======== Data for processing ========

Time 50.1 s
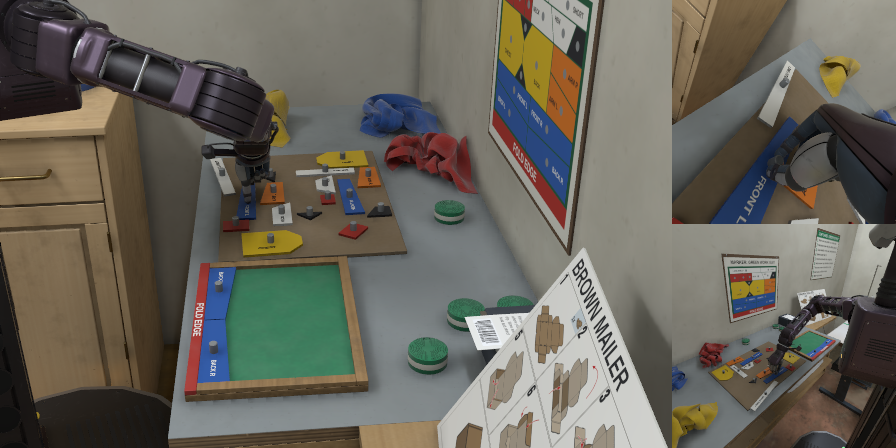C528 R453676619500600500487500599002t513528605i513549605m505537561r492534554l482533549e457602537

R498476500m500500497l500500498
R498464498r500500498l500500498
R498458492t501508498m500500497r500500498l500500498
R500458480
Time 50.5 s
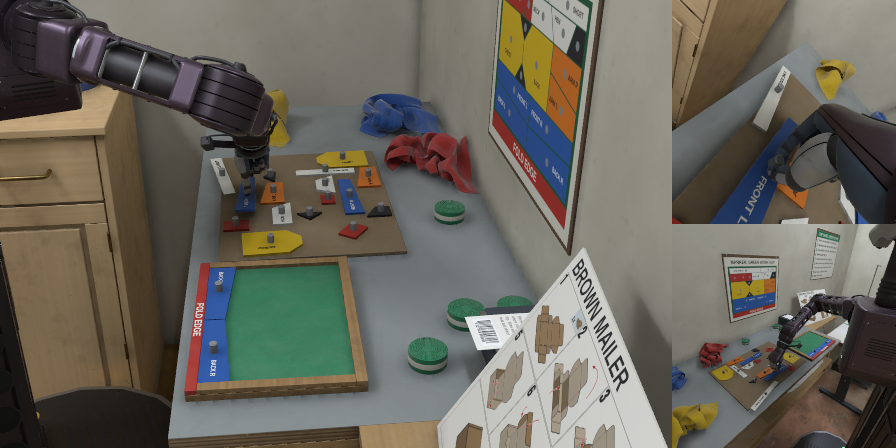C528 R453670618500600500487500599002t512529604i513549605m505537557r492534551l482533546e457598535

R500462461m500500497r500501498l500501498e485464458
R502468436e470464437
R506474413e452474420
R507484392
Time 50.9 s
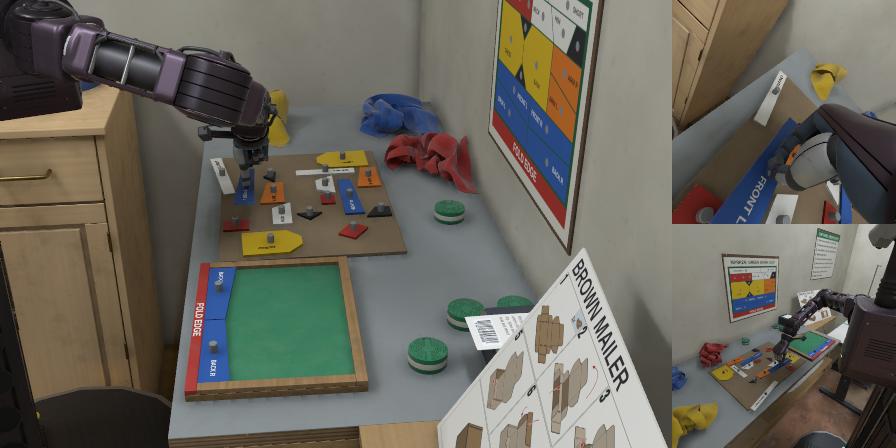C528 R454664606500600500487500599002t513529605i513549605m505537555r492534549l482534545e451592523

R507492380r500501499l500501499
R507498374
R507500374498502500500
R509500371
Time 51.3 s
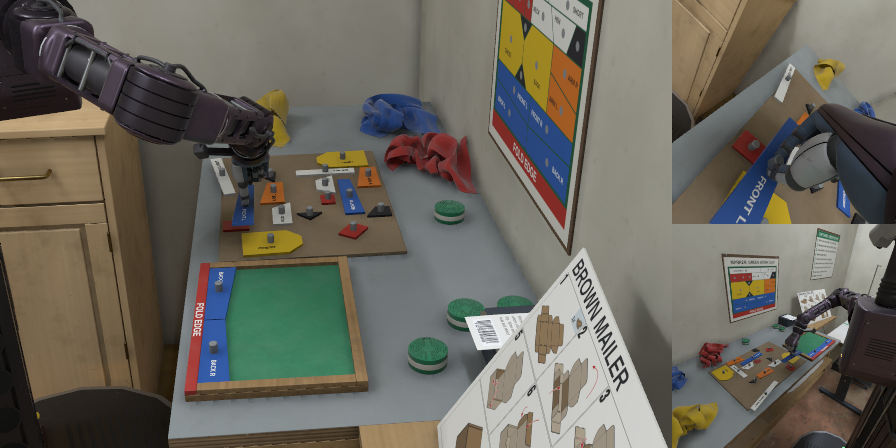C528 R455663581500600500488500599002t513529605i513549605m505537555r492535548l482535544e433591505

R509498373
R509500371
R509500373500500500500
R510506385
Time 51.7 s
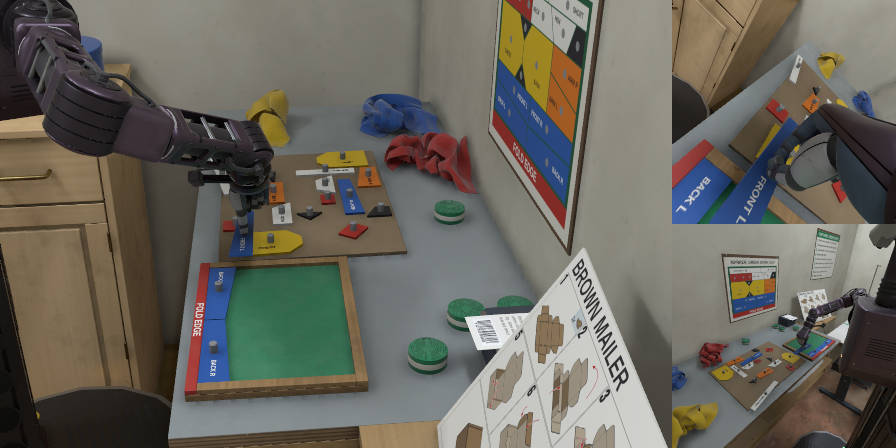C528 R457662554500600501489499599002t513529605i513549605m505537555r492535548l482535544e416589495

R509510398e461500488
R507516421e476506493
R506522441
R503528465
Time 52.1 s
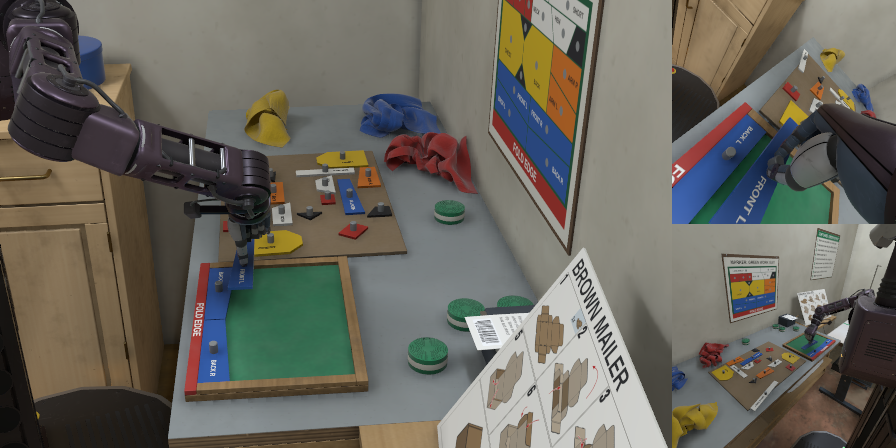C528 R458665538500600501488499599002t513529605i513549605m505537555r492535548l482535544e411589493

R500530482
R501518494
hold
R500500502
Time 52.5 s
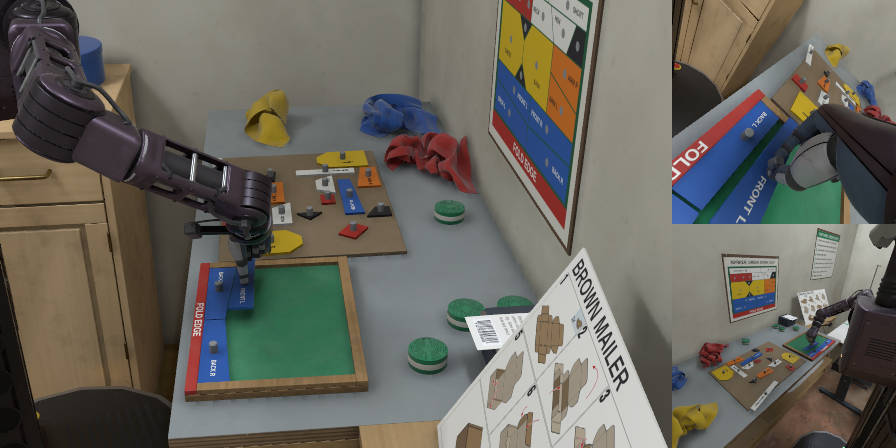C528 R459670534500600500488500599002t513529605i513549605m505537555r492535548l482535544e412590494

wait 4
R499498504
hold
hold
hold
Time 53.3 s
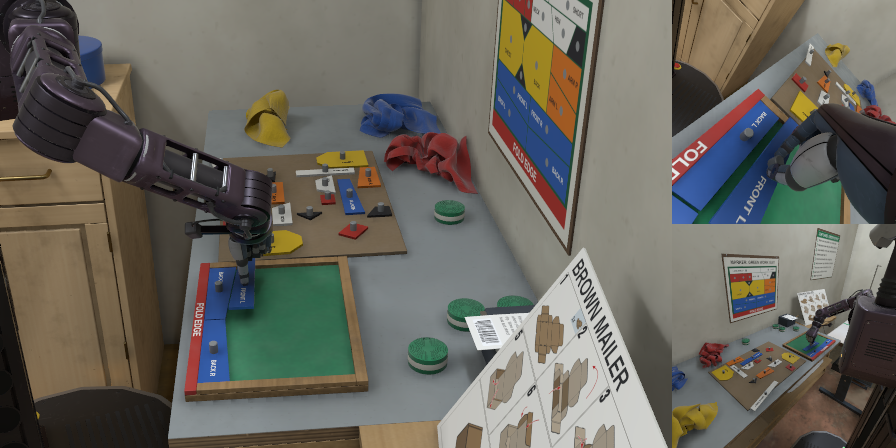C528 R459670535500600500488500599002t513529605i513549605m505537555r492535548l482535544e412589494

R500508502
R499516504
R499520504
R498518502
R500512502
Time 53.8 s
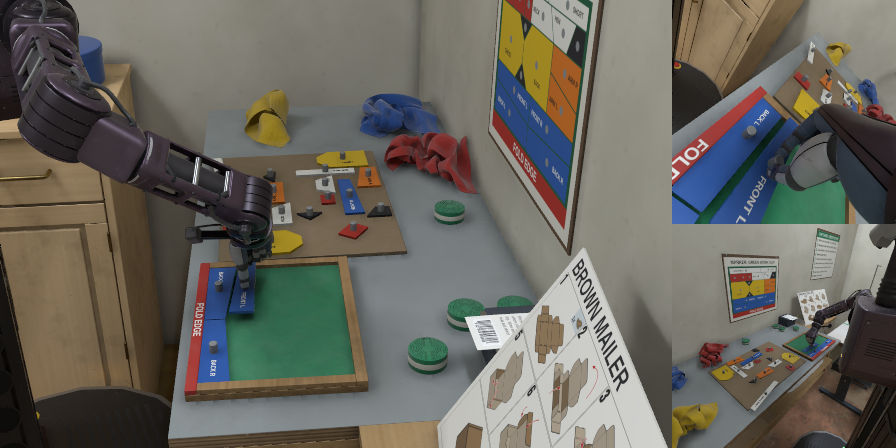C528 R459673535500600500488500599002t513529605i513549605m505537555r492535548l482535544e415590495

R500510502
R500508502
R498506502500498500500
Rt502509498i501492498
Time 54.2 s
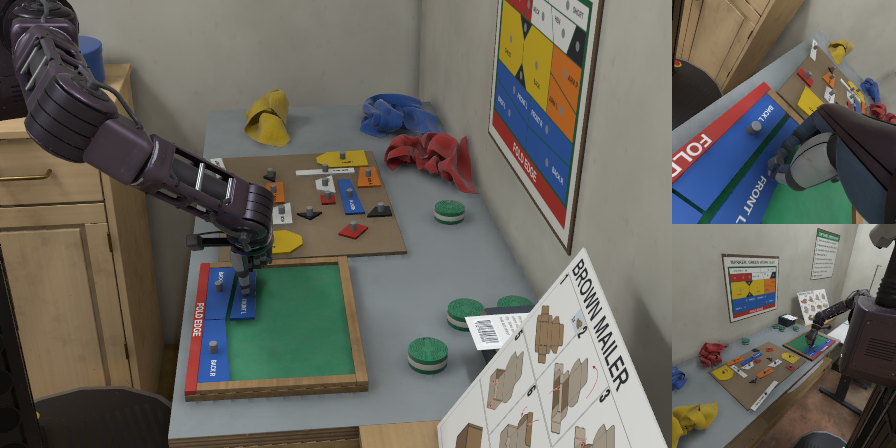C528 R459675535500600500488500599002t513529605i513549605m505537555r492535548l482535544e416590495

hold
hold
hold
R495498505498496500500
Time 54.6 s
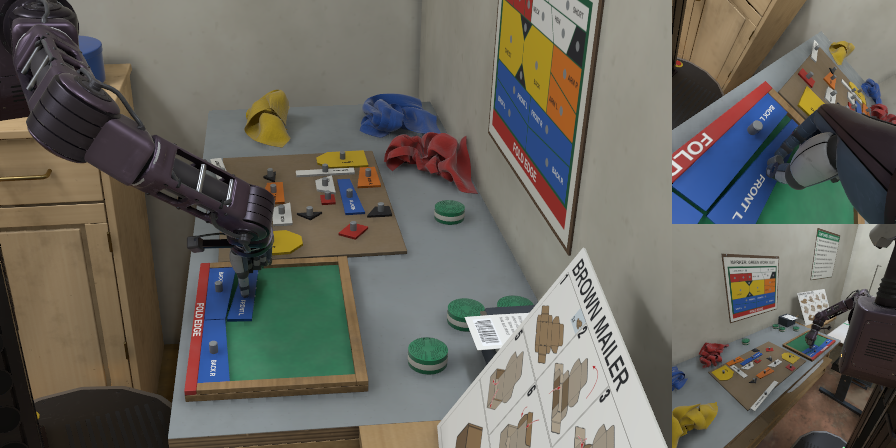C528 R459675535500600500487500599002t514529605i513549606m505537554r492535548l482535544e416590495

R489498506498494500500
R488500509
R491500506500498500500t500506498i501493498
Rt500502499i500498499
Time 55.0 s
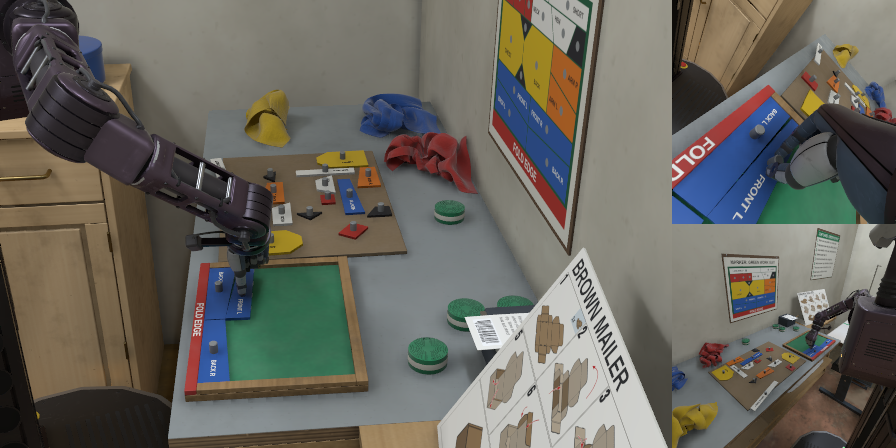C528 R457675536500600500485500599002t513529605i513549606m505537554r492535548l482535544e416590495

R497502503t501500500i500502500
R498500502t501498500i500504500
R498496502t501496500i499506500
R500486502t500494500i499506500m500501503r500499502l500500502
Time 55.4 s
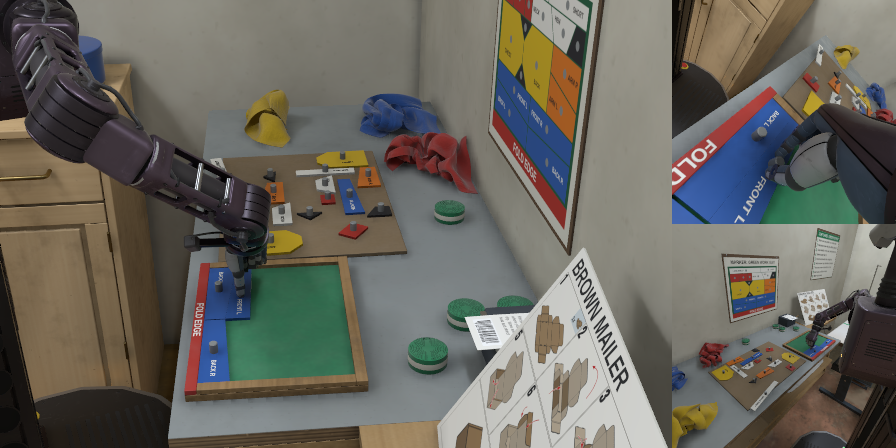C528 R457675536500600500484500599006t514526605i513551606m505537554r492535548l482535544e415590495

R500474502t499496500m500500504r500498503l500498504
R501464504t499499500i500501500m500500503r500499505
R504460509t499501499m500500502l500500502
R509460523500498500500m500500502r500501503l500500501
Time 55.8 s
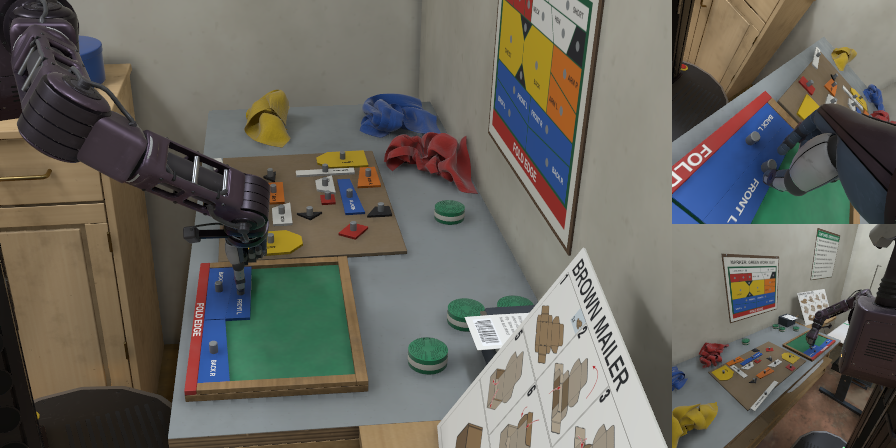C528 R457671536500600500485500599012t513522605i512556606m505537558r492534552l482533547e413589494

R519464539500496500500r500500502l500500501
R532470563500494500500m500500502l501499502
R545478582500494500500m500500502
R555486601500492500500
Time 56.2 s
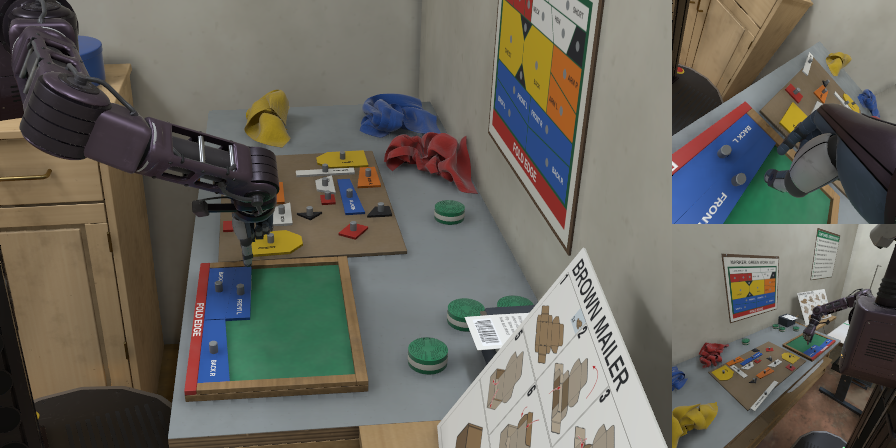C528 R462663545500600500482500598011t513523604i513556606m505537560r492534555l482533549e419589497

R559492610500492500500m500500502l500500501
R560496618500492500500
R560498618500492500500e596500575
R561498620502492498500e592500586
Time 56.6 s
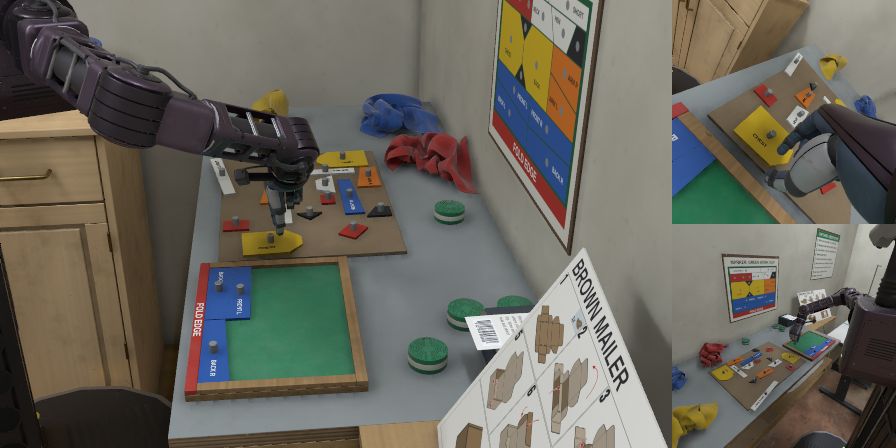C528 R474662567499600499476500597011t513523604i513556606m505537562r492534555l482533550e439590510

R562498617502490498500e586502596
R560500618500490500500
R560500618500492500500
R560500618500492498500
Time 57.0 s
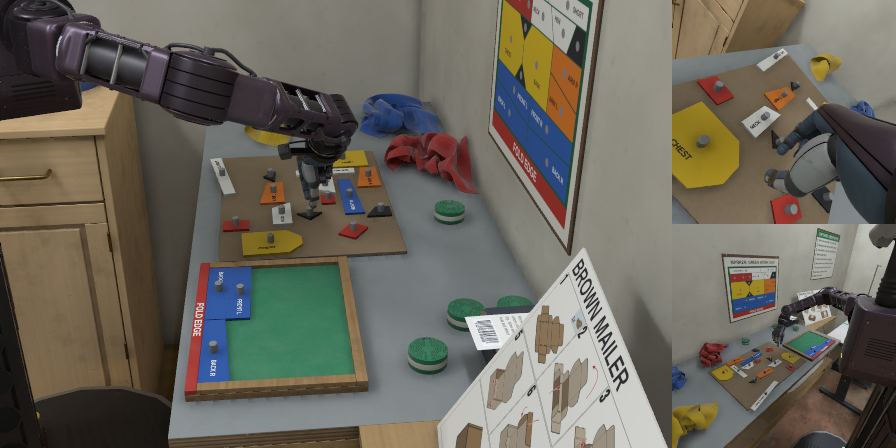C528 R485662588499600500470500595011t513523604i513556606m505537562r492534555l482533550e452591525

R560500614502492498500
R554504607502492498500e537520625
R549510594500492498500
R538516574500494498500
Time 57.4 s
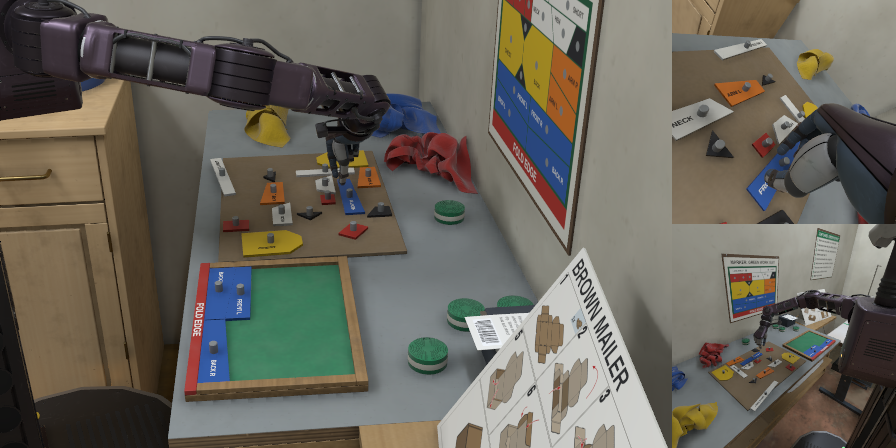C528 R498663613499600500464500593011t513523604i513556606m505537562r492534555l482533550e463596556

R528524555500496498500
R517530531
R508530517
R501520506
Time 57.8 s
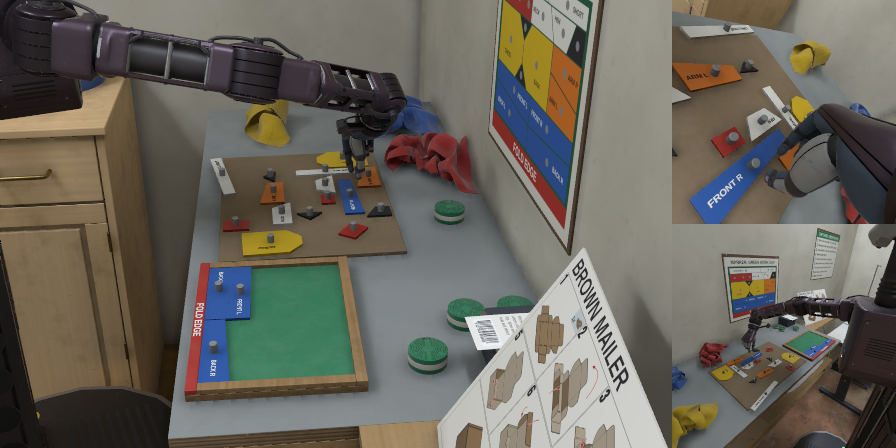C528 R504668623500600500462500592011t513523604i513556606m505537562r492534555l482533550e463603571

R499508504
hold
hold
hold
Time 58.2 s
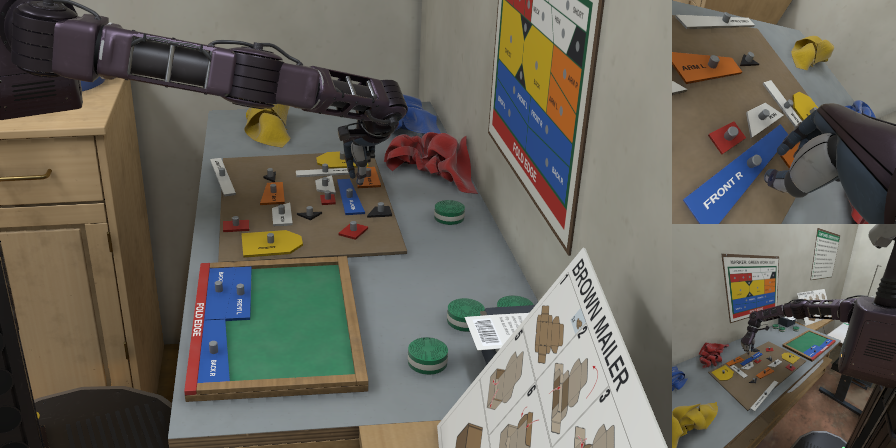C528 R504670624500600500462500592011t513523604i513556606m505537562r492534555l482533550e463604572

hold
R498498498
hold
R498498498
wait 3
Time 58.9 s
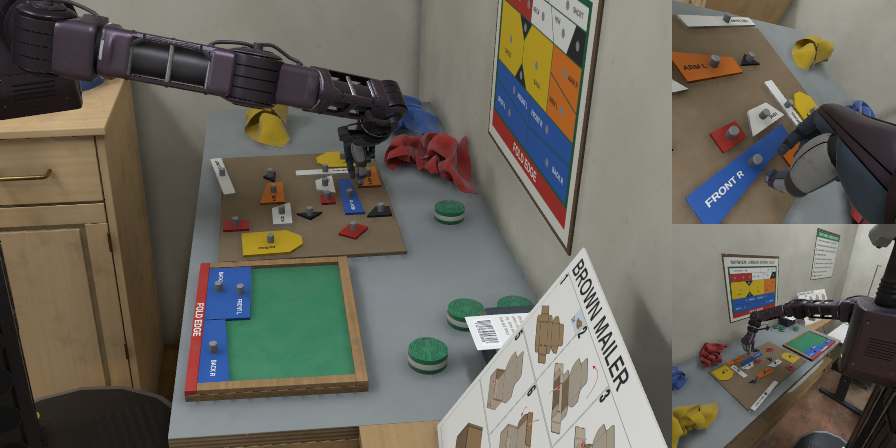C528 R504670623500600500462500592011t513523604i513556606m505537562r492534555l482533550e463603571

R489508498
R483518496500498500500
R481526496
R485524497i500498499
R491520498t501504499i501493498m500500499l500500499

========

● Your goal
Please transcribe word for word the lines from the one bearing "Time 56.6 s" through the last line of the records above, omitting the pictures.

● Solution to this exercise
Time 56.6 s
C528 R474662567499600499476500597011t513523604i513556606m505537562r492534555l482533550e439590510

R562498617502490498500e586502596
R560500618500490500500
R560500618500492500500
R560500618500492498500
Time 57.0 s
C528 R485662588499600500470500595011t513523604i513556606m505537562r492534555l482533550e452591525

R560500614502492498500
R554504607502492498500e537520625
R549510594500492498500
R538516574500494498500
Time 57.4 s
C528 R498663613499600500464500593011t513523604i513556606m505537562r492534555l482533550e463596556

R528524555500496498500
R517530531
R508530517
R501520506
Time 57.8 s
C528 R504668623500600500462500592011t513523604i513556606m505537562r492534555l482533550e463603571

R499508504
hold
hold
hold
Time 58.2 s
C528 R504670624500600500462500592011t513523604i513556606m505537562r492534555l482533550e463604572

hold
R498498498
hold
R498498498
wait 3
Time 58.9 s
C528 R504670623500600500462500592011t513523604i513556606m505537562r492534555l482533550e463603571

R489508498
R483518496500498500500
R481526496
R485524497i500498499
R491520498t501504499i501493498m500500499l500500499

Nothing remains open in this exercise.